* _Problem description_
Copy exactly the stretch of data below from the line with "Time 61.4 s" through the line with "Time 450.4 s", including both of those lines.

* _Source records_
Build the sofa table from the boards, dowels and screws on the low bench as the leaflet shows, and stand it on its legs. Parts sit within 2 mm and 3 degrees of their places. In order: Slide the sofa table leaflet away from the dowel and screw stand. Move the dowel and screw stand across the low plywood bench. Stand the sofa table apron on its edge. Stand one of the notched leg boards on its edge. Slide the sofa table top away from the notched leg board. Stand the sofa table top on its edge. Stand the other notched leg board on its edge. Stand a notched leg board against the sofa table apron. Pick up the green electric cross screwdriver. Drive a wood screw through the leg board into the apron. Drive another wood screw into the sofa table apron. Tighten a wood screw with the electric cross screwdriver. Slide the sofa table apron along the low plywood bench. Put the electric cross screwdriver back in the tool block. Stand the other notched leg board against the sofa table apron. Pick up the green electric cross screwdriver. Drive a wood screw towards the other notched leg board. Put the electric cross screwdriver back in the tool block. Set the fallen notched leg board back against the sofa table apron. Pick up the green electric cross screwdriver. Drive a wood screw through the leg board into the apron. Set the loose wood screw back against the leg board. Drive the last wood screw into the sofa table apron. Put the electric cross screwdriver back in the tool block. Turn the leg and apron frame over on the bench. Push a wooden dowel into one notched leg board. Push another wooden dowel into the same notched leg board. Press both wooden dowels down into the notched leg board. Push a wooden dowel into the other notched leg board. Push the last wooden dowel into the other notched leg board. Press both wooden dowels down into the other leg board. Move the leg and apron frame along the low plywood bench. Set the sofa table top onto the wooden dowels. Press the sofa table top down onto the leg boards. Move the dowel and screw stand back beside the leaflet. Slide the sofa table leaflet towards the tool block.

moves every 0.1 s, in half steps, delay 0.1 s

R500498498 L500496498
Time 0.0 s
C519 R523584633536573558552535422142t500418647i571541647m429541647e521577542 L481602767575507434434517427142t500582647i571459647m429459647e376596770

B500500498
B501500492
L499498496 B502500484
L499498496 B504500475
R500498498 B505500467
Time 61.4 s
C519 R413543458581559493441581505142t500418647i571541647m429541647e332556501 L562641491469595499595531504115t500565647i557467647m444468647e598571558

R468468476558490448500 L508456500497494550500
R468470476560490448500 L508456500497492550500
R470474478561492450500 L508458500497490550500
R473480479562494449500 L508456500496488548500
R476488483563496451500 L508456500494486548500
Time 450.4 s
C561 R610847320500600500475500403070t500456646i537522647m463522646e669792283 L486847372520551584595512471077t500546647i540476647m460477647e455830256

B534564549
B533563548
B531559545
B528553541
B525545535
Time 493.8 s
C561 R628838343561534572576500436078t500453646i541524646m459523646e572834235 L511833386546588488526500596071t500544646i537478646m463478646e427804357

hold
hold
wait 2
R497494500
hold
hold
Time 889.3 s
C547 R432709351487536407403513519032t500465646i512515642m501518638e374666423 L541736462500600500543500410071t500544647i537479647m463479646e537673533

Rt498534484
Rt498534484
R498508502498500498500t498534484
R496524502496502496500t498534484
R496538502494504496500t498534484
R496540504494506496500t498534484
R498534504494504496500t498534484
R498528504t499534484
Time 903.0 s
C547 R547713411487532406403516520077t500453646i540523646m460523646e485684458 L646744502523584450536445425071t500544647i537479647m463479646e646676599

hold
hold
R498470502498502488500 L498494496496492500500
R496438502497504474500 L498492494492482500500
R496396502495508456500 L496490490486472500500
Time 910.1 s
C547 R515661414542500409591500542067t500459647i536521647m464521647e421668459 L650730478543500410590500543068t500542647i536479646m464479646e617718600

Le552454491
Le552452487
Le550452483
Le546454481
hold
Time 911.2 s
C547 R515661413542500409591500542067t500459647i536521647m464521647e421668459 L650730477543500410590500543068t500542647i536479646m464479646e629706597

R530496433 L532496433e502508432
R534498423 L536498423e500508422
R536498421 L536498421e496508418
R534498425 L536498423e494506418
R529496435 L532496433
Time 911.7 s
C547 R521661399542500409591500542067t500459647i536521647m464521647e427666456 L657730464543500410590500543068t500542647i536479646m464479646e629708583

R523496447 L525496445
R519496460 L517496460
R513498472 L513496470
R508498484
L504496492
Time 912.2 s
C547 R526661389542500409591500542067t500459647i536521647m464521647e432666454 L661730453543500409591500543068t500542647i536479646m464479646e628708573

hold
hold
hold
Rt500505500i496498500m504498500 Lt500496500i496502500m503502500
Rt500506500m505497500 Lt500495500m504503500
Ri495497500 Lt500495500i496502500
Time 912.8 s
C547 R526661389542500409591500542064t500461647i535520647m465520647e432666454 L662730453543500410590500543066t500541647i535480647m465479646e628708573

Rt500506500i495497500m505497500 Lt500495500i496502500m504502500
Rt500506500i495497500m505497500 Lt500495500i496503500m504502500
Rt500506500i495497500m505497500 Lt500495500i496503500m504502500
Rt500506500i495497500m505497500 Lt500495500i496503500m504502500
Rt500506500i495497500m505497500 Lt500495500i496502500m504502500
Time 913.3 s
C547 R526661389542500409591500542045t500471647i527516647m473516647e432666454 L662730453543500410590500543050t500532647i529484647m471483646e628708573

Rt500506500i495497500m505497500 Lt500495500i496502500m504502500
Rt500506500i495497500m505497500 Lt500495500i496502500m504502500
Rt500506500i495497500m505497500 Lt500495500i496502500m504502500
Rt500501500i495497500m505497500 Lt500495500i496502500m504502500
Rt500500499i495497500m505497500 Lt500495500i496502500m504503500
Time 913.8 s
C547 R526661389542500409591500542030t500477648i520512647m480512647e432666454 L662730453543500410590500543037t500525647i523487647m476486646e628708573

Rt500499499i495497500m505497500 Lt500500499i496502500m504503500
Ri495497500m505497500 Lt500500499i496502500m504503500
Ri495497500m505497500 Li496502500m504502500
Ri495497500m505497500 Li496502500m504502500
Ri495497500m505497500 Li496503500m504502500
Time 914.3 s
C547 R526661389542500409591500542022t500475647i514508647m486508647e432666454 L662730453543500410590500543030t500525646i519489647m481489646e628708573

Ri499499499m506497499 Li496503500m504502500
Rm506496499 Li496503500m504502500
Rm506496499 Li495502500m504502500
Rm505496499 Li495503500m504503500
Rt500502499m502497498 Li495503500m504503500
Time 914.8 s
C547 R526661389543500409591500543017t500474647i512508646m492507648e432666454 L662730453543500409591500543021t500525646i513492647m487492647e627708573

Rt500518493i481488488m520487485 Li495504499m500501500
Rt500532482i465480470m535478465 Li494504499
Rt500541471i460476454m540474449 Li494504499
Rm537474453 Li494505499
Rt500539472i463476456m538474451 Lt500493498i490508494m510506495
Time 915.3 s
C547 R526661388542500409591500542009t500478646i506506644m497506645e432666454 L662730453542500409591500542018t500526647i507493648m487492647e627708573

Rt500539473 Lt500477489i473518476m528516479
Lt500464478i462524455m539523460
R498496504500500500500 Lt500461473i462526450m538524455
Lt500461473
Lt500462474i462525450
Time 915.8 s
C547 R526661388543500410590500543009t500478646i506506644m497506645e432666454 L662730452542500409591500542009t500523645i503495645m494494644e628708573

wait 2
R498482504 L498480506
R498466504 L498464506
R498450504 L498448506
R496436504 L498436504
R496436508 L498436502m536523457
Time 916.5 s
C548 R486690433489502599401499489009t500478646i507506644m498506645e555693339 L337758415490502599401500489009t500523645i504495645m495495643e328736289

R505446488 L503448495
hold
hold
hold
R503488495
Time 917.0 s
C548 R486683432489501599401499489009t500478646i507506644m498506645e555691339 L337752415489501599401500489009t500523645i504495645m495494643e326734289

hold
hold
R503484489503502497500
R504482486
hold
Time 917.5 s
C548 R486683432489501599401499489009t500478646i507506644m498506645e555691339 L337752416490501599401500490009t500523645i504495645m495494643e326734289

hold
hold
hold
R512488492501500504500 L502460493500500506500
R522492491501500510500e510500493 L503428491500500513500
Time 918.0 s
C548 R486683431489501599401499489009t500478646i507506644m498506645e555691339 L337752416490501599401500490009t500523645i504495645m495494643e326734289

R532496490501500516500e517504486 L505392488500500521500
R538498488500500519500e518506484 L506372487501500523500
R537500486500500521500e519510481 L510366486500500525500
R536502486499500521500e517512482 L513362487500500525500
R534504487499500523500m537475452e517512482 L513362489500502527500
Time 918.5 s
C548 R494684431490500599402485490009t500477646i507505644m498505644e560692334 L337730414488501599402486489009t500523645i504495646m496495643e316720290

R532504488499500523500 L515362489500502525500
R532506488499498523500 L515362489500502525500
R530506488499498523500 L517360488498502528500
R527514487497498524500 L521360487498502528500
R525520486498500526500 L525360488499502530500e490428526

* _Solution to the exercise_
Time 61.4 s
C519 R413543458581559493441581505142t500418647i571541647m429541647e332556501 L562641491469595499595531504115t500565647i557467647m444468647e598571558

R468468476558490448500 L508456500497494550500
R468470476560490448500 L508456500497492550500
R470474478561492450500 L508458500497490550500
R473480479562494449500 L508456500496488548500
R476488483563496451500 L508456500494486548500
Time 450.4 s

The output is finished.